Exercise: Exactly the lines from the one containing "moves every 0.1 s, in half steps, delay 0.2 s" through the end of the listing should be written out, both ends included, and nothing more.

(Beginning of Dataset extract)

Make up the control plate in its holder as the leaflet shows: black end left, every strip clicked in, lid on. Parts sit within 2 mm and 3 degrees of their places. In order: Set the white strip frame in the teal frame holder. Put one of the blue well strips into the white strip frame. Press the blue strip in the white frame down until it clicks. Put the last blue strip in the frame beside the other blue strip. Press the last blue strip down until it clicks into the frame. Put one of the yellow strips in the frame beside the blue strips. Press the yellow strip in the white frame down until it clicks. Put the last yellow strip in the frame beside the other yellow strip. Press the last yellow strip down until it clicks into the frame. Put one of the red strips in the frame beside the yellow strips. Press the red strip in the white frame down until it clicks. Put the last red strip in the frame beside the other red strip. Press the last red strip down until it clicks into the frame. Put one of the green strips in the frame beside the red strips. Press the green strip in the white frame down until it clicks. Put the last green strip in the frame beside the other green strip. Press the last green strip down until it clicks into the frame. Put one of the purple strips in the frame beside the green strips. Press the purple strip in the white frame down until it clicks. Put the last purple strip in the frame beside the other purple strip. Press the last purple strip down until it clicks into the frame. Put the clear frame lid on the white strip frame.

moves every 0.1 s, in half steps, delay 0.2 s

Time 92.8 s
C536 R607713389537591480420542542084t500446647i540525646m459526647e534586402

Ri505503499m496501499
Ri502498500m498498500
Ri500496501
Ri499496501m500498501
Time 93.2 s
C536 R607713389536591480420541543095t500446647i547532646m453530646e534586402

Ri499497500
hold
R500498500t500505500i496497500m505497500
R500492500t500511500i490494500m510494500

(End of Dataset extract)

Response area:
moves every 0.1 s, in half steps, delay 0.2 s

Time 92.8 s
C536 R607713389537591480420542542084t500446647i540525646m459526647e534586402

Ri505503499m496501499
Ri502498500m498498500
Ri500496501
Ri499496501m500498501
Time 93.2 s
C536 R607713389536591480420541543095t500446647i547532646m453530646e534586402

Ri499497500
hold
R500498500t500505500i496497500m505497500
R500492500t500511500i490494500m510494500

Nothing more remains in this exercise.